While I am not an expert python coder, I could have produced this tool from first principles a year ago (in the pre-generative pretrained model era). It could have required a couple days worth of work, familiarizing myself with the various APIs, putting together a python package structure.

Instead, I could glue the different parts together in a couple of hours, and spend the rest of the time tweaking the code to get the best results.


This is the kind of project I would have used in a job interview to showcase my skills. Back in the day, being able to develop a tool like this would have been a testament to one’s coding skills. However, given that I didn’t code this from first principles, could I still do the same today? Is the product less impressive, knowing that a significant part of the coding was handled by an AI model?

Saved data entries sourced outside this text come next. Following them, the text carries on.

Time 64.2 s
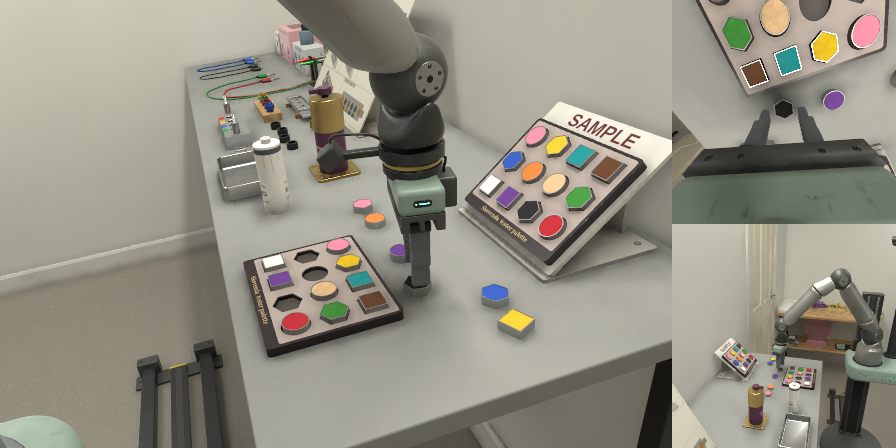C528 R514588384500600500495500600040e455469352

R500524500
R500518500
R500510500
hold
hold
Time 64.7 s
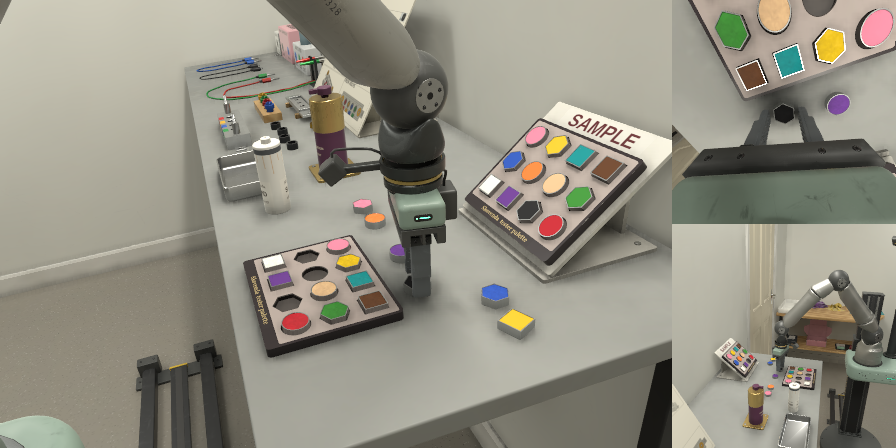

The answer, I believe, is that the landscape of software tooling is changing. What’s important is not that the code was generated with AI assistance, but that the tool was developed effectively and solves a real problem. Coding from first principles will always have its place, but leveraging AI tools, just like any other tools, demonstrates practical problem-solving skills and adaptability. It’s a recognition that we are moving into an era where working in partnership with AI will be an essential part of many jobs, not just in the tech industry.


Solving little problems with a bit of code and a really cheap API call is a lot of fun. I’m looking forward to seeing what other tools I can build with the OpenAI API.